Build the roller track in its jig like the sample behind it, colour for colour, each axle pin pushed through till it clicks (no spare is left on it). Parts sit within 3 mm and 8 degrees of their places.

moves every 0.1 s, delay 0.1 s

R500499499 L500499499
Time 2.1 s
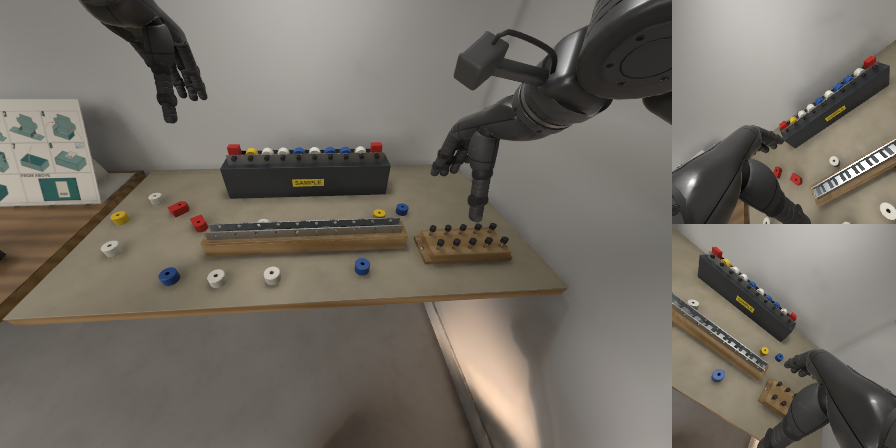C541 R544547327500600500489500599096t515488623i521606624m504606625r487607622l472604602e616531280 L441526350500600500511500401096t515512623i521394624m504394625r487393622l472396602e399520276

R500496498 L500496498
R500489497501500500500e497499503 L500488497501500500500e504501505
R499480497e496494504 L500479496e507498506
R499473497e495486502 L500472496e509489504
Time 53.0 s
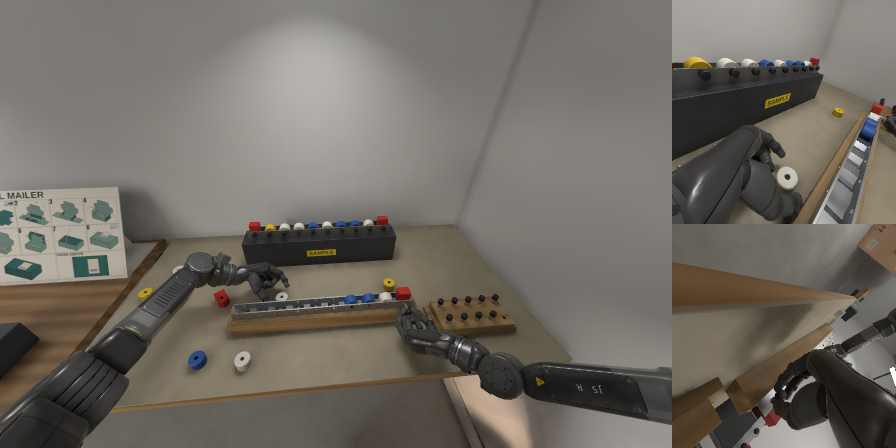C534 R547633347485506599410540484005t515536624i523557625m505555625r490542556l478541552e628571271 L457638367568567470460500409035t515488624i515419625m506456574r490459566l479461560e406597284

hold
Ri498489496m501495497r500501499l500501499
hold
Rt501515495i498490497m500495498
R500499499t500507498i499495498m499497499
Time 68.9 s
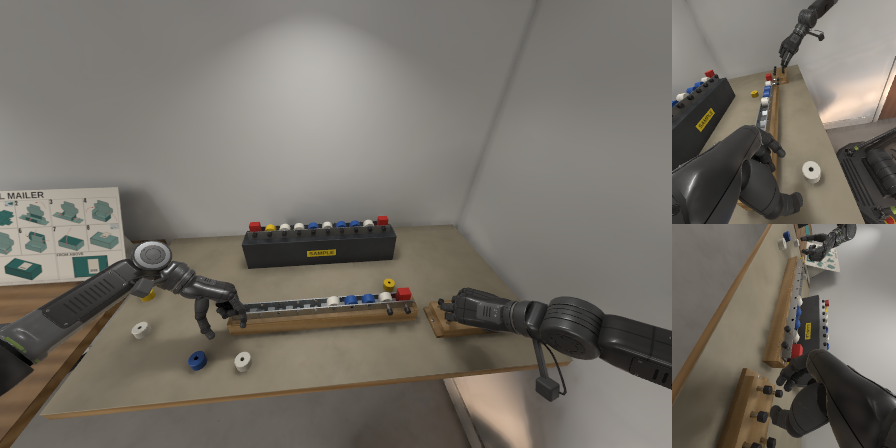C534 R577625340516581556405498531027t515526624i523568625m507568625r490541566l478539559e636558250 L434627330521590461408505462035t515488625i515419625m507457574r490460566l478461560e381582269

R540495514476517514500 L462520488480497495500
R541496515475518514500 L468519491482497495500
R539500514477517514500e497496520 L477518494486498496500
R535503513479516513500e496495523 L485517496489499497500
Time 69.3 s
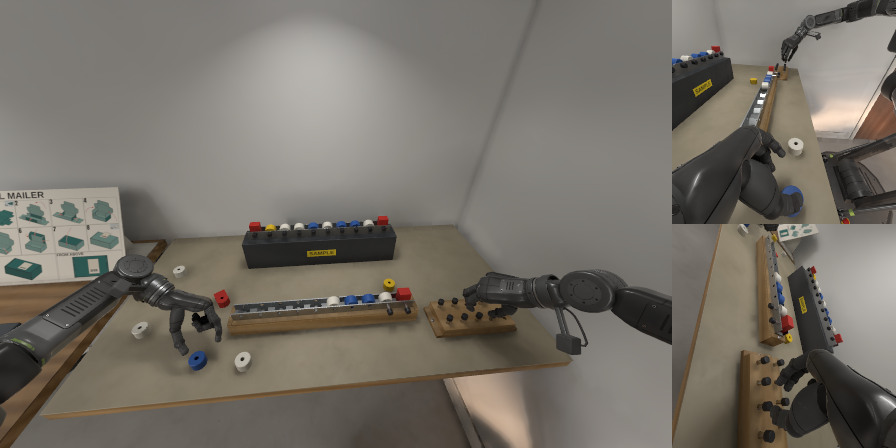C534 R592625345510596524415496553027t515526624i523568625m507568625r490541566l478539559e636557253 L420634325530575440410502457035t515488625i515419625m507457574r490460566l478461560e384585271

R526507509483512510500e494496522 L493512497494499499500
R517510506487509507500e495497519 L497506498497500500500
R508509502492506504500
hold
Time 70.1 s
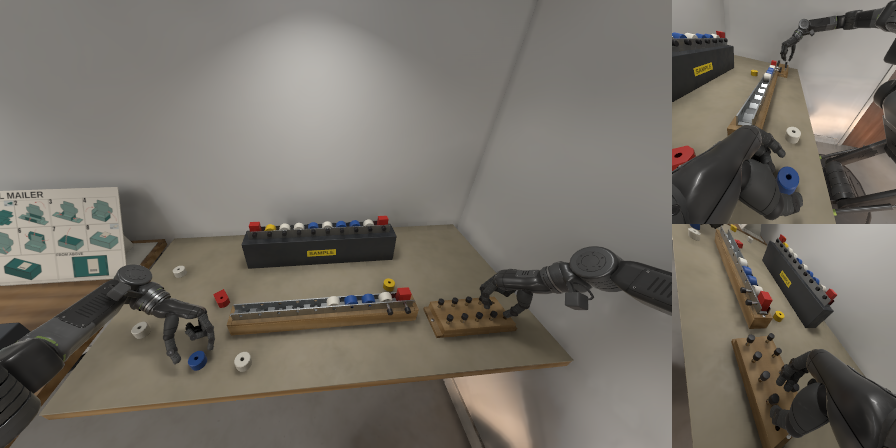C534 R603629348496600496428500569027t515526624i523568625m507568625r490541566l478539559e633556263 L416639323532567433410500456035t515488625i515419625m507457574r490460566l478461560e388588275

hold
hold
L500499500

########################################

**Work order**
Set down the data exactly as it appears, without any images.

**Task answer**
Build the roller track in its jig like the sample behind it, colour for colour, each axle pin pushed through till it clicks (no spare is left on it). Parts sit within 3 mm and 8 degrees of their places.

moves every 0.1 s, delay 0.1 s

R500499499 L500499499
Time 2.1 s
C541 R544547327500600500489500599096t515488623i521606624m504606625r487607622l472604602e616531280 L441526350500600500511500401096t515512623i521394624m504394625r487393622l472396602e399520276

R500496498 L500496498
R500489497501500500500e497499503 L500488497501500500500e504501505
R499480497e496494504 L500479496e507498506
R499473497e495486502 L500472496e509489504
Time 53.0 s
C534 R547633347485506599410540484005t515536624i523557625m505555625r490542556l478541552e628571271 L457638367568567470460500409035t515488624i515419625m506456574r490459566l479461560e406597284

hold
Ri498489496m501495497r500501499l500501499
hold
Rt501515495i498490497m500495498
R500499499t500507498i499495498m499497499
Time 68.9 s
C534 R577625340516581556405498531027t515526624i523568625m507568625r490541566l478539559e636558250 L434627330521590461408505462035t515488625i515419625m507457574r490460566l478461560e381582269

R540495514476517514500 L462520488480497495500
R541496515475518514500 L468519491482497495500
R539500514477517514500e497496520 L477518494486498496500
R535503513479516513500e496495523 L485517496489499497500
Time 69.3 s
C534 R592625345510596524415496553027t515526624i523568625m507568625r490541566l478539559e636557253 L420634325530575440410502457035t515488625i515419625m507457574r490460566l478461560e384585271

R526507509483512510500e494496522 L493512497494499499500
R517510506487509507500e495497519 L497506498497500500500
R508509502492506504500
hold
Time 70.1 s
C534 R603629348496600496428500569027t515526624i523568625m507568625r490541566l478539559e633556263 L416639323532567433410500456035t515488625i515419625m507457574r490460566l478461560e388588275

hold
hold
L500499500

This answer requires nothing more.